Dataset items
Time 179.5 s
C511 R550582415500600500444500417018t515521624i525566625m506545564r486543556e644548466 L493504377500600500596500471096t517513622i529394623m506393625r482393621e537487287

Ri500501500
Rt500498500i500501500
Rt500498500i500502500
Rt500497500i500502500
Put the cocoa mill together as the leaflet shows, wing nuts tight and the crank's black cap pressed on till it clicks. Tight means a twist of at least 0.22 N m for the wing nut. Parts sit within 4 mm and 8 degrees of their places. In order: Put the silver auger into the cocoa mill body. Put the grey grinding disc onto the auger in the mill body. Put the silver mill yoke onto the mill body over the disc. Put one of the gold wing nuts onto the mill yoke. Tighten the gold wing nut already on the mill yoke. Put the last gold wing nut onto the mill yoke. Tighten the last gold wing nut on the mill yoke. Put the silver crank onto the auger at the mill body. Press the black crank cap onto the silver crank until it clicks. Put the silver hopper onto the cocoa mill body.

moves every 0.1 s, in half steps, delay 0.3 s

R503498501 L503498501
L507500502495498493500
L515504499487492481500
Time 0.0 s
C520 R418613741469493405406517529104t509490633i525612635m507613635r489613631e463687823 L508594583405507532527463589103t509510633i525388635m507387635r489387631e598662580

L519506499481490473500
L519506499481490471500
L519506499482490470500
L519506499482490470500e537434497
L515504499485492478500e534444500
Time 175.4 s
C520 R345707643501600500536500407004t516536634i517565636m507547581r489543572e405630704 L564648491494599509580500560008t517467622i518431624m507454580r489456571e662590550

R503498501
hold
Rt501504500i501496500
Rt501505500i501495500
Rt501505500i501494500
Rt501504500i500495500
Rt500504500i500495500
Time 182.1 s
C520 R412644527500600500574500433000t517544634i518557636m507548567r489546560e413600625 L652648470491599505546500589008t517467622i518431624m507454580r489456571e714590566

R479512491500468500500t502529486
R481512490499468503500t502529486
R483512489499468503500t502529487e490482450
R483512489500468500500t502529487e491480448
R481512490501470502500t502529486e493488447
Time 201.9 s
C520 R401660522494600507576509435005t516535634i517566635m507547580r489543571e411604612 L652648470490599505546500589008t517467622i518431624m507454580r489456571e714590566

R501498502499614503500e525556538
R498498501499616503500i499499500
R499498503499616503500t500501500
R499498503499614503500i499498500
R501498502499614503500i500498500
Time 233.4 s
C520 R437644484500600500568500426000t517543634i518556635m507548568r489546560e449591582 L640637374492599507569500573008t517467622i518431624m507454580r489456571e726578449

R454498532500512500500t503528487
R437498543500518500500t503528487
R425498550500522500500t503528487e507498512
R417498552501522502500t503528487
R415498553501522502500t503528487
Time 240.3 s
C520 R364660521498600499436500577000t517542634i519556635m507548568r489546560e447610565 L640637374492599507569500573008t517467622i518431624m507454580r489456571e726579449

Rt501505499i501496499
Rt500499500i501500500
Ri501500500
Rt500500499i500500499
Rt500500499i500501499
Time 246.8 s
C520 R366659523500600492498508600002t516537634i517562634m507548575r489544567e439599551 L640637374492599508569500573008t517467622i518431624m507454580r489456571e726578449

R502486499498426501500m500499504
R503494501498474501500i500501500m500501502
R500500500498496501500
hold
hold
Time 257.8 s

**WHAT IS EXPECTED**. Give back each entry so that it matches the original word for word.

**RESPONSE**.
Time 179.5 s
C511 R550582415500600500444500417018t515521624i525566625m506545564r486543556e644548466 L493504377500600500596500471096t517513622i529394623m506393625r482393621e537487287

Ri500501500
Rt500498500i500501500
Rt500498500i500502500
Rt500497500i500502500
Put the cocoa mill together as the leaflet shows, wing nuts tight and the crank's black cap pressed on till it clicks. Tight means a twist of at least 0.22 N m for the wing nut. Parts sit within 4 mm and 8 degrees of their places. In order: Put the silver auger into the cocoa mill body. Put the grey grinding disc onto the auger in the mill body. Put the silver mill yoke onto the mill body over the disc. Put one of the gold wing nuts onto the mill yoke. Tighten the gold wing nut already on the mill yoke. Put the last gold wing nut onto the mill yoke. Tighten the last gold wing nut on the mill yoke. Put the silver crank onto the auger at the mill body. Press the black crank cap onto the silver crank until it clicks. Put the silver hopper onto the cocoa mill body.

moves every 0.1 s, in half steps, delay 0.3 s

R503498501 L503498501
L507500502495498493500
L515504499487492481500
Time 0.0 s
C520 R418613741469493405406517529104t509490633i525612635m507613635r489613631e463687823 L508594583405507532527463589103t509510633i525388635m507387635r489387631e598662580

L519506499481490473500
L519506499481490471500
L519506499482490470500
L519506499482490470500e537434497
L515504499485492478500e534444500
Time 175.4 s
C520 R345707643501600500536500407004t516536634i517565636m507547581r489543572e405630704 L564648491494599509580500560008t517467622i518431624m507454580r489456571e662590550

R503498501
hold
Rt501504500i501496500
Rt501505500i501495500
Rt501505500i501494500
Rt501504500i500495500
Rt500504500i500495500
Time 182.1 s
C520 R412644527500600500574500433000t517544634i518557636m507548567r489546560e413600625 L652648470491599505546500589008t517467622i518431624m507454580r489456571e714590566

R479512491500468500500t502529486
R481512490499468503500t502529486
R483512489499468503500t502529487e490482450
R483512489500468500500t502529487e491480448
R481512490501470502500t502529486e493488447
Time 201.9 s
C520 R401660522494600507576509435005t516535634i517566635m507547580r489543571e411604612 L652648470490599505546500589008t517467622i518431624m507454580r489456571e714590566

R501498502499614503500e525556538
R498498501499616503500i499499500
R499498503499616503500t500501500
R499498503499614503500i499498500
R501498502499614503500i500498500
Time 233.4 s
C520 R437644484500600500568500426000t517543634i518556635m507548568r489546560e449591582 L640637374492599507569500573008t517467622i518431624m507454580r489456571e726578449

R454498532500512500500t503528487
R437498543500518500500t503528487
R425498550500522500500t503528487e507498512
R417498552501522502500t503528487
R415498553501522502500t503528487
Time 240.3 s
C520 R364660521498600499436500577000t517542634i519556635m507548568r489546560e447610565 L640637374492599507569500573008t517467622i518431624m507454580r489456571e726579449

Rt501505499i501496499
Rt500499500i501500500
Ri501500500
Rt500500499i500500499
Rt500500499i500501499
Time 246.8 s
C520 R366659523500600492498508600002t516537634i517562634m507548575r489544567e439599551 L640637374492599508569500573008t517467622i518431624m507454580r489456571e726578449

R502486499498426501500m500499504
R503494501498474501500i500501500m500501502
R500500500498496501500
hold
hold
Time 257.8 s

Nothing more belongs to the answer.